In Chile ist eine Kampagne angelaufen, eine internationale Nazi-Konferenz zu verhindern, die im nächsten Jahr am 20. April
(Hitlers Geburtstag) stattfinden soll. Die Konferenz wird von der Patria Nueva Sociedad (Neue Vaterlandsgesellschaft)
organisiert, die ihren ersten nationalen Kongreß vom 17. bis 20. April in diesem Jahr abgehalten hat.
Die PNS ist ebenso wie viele Nazi-Organisationen in anderen Ländern darauf bedacht, sich als "new" und keinesfalls
nationalsozialistisch darzustellen. Der Chef der Organisation, Alexis Lopez, hat mit seiner Partei und dem geplanten Kongreß
in der chilenischen Presse viel Aufmerksamkeit erregt. Bei der Konferenz soll es darum gehen, in internationalem Rahmen
Richtung und Umsetzung nationalsozialistischer Ideologie für das nächste Jahrtausend zu diskutieren.

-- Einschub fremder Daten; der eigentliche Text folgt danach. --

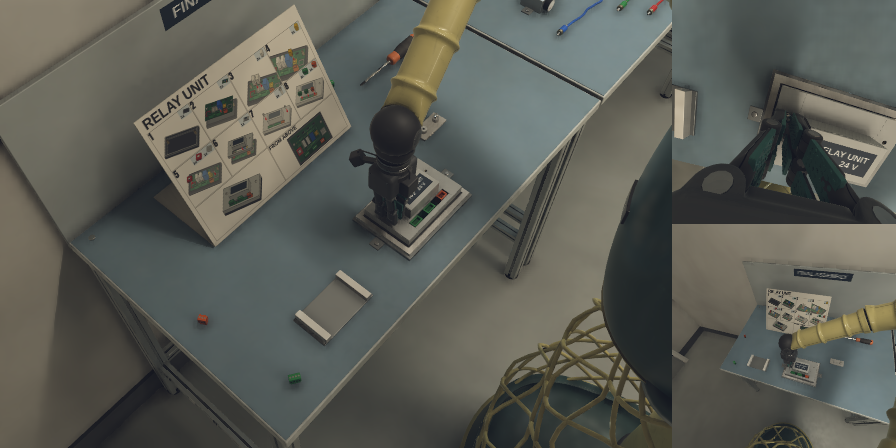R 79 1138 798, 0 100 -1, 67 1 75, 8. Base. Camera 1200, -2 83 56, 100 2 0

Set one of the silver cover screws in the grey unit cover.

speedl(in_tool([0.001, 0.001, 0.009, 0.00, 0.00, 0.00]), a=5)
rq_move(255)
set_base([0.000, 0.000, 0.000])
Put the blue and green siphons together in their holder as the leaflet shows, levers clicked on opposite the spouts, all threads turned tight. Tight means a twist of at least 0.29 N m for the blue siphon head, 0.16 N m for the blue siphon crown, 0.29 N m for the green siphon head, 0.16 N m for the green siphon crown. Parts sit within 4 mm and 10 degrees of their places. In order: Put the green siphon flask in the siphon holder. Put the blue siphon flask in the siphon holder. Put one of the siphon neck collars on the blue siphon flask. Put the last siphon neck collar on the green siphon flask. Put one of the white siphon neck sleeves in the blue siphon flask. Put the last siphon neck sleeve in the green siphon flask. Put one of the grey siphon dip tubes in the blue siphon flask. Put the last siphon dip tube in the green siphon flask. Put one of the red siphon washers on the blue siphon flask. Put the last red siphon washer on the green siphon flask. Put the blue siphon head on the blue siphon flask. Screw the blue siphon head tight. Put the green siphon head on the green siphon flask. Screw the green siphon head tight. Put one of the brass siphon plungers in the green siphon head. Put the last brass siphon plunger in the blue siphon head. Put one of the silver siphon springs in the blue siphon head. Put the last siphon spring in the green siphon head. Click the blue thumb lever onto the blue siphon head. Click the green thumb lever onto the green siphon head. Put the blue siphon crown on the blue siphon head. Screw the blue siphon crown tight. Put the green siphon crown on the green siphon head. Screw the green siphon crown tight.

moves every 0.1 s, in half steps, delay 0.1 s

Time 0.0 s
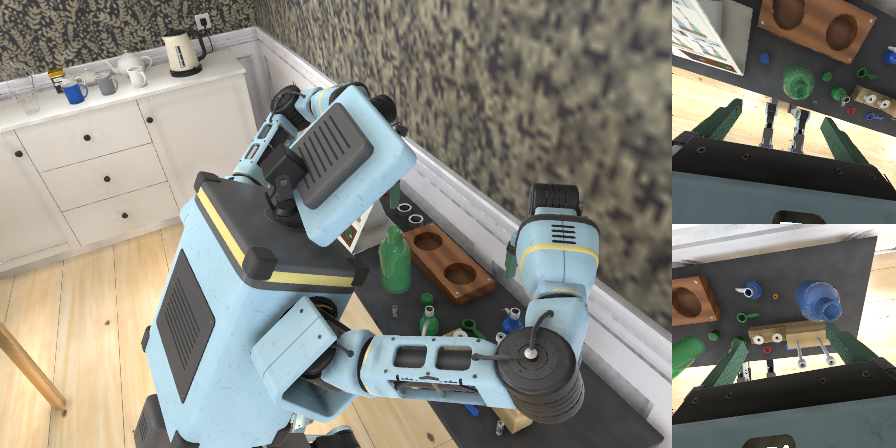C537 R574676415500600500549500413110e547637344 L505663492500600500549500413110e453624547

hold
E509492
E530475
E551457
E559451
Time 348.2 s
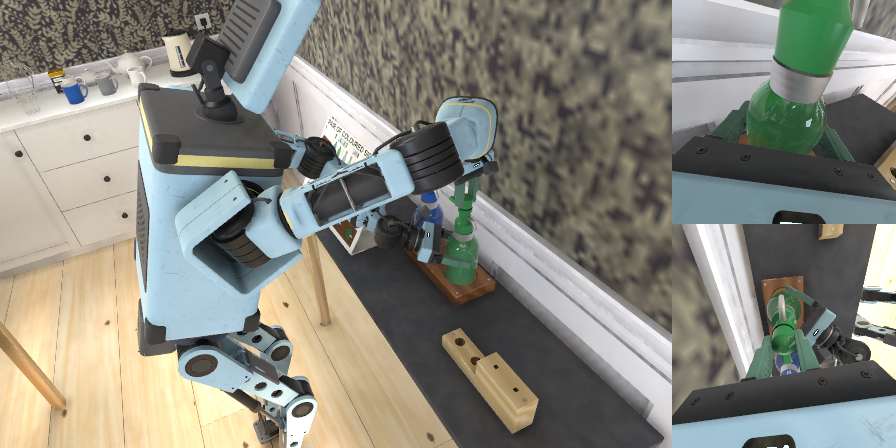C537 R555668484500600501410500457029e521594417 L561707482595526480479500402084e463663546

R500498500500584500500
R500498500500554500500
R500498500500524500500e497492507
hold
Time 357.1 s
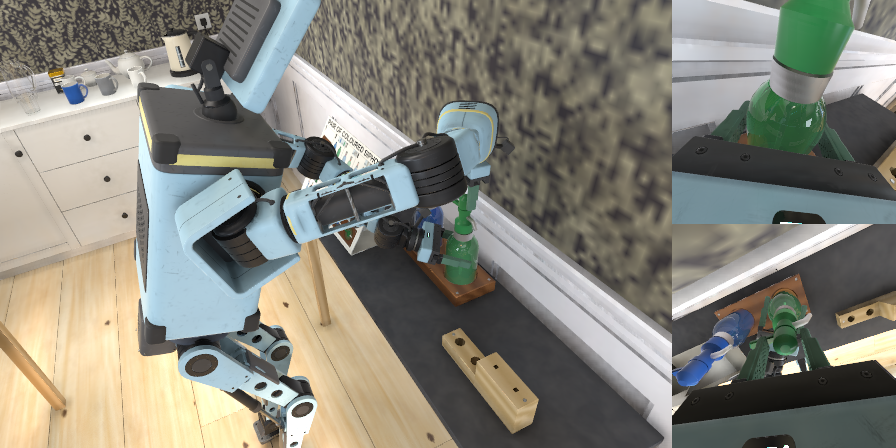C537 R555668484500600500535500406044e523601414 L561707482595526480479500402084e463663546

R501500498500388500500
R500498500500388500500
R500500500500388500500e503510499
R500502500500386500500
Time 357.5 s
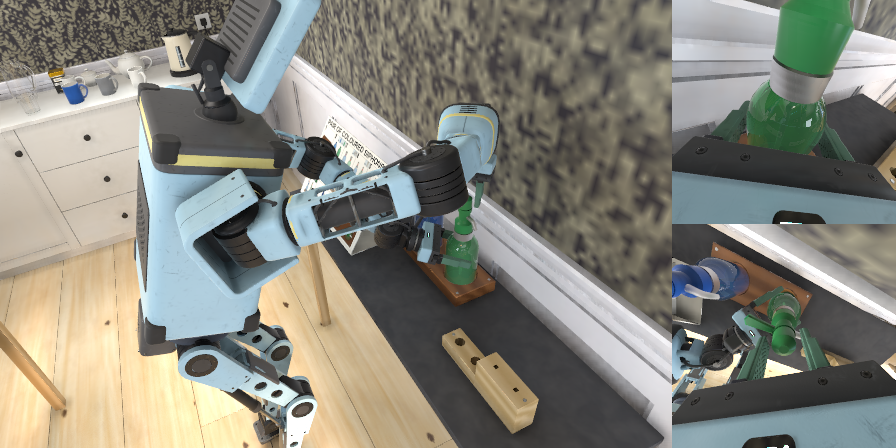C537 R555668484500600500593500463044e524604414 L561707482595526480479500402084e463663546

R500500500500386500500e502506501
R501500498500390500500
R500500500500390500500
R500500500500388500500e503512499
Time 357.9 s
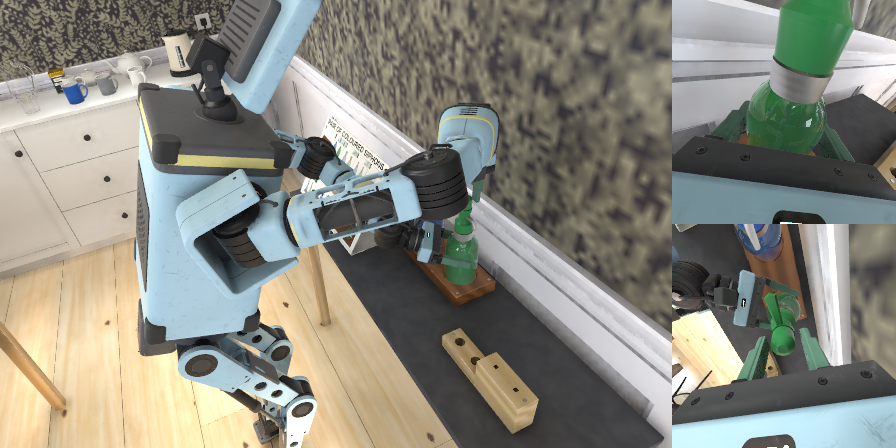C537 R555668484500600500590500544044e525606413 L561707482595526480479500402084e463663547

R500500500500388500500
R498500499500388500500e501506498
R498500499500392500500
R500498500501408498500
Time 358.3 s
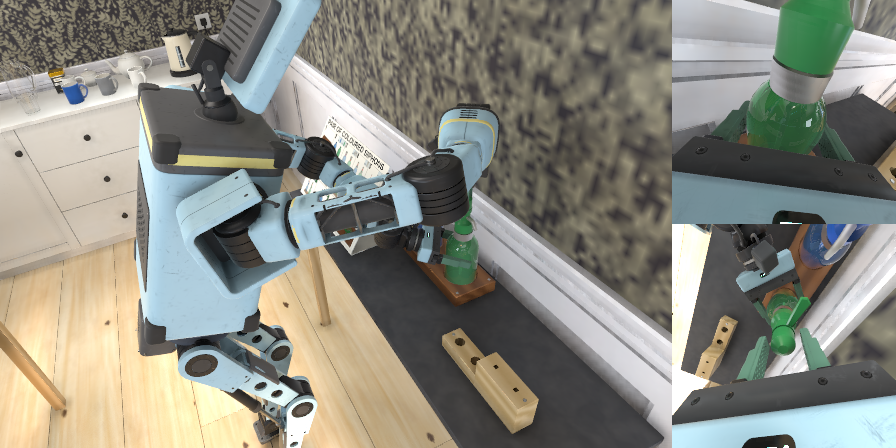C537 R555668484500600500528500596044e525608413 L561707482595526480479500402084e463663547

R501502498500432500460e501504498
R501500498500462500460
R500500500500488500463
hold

Die PNS hat einen elf Punkte umfassenden Plan vorgelegt, in dem das Sonnenrad zum Parteisymbol erklärt wird, und der großen
Wert auf ökologische Themen legt. Die Bosse der Organisationen haben seltsame Titel wie "Führer der 5. Region" [Führer
offenbar im Original deutsch. d.Ü], oder "Leutnant". Die PNS ist relativ klein (es ist schwierig, genauere Mitgliederzahlen
zu ermitteln) im Vergleich zu der umfangreichen Publizität, die sie kürzlich erhalten hat.

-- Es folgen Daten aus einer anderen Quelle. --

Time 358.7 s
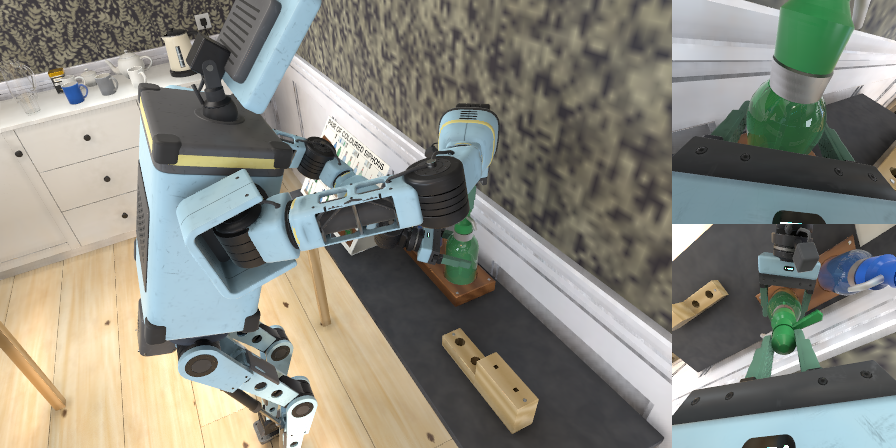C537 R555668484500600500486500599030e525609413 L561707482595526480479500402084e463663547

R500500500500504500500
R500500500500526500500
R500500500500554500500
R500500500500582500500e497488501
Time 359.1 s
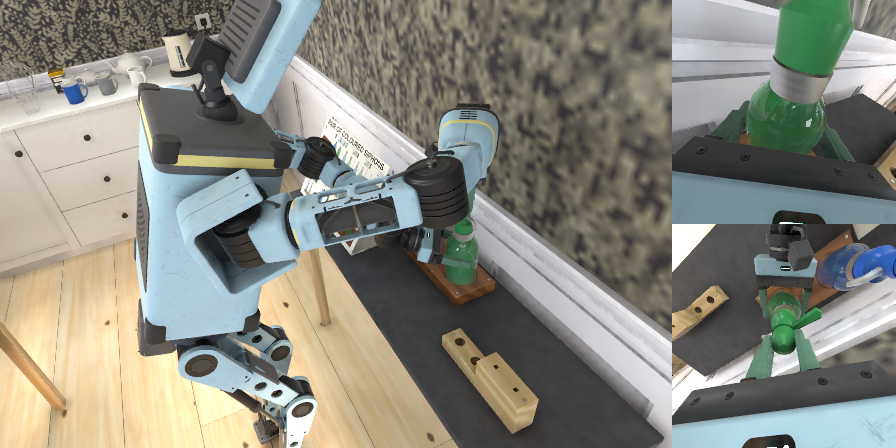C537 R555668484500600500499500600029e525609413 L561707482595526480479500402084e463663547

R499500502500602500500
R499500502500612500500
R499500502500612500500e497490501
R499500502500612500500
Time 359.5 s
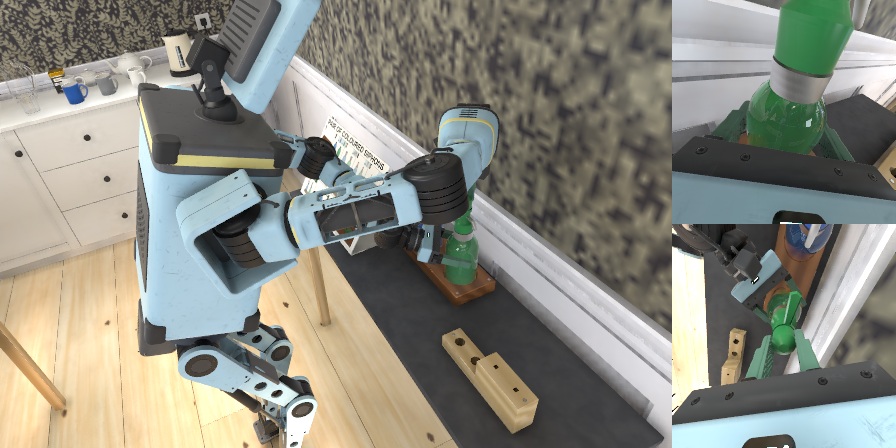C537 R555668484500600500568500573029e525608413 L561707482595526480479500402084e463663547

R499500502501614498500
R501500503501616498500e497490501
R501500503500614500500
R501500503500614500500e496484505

Trotz ihrer Beteuerung, den Nationalsozialismus aufgegeben zu haben, ist die von Lopez herausgegebene Parteizeitung
"Pendragon", eine Hardcore-Nazipublikation, die beispielsweise
feststellt, daß die wirtschaftlichen Pläne für die Andenregion Teil einer jüdischen
Finanzverschwörung seien.
In Chile gibt es keine Gesetze gegen Rassenhaß. Das Unterhaus des chilenischen Kongresses hat allerdings über die Legalität
der PNS und des geplanten Nazikongresses diskutiert. Es stimmte
dafür, den Nazikongreß abzulehnen; Organisationen, die eine Nazi-Satzung haben, zu verbieten, und Organisationen, die den
Rassenhaß fördern, nicht anzuerkennen. Das Unterhaus hat zwar
die Regierung aufgefordert, den Nazi-Kongreß zu verbieten, doch erscheint es angesichts der Unfähigkeit der Regierung, General
Pinochet vor Gericht zu bringen, eher unwahrscheinlich, daß sie
ohne ernsthaften internationalen Druck handeln wird.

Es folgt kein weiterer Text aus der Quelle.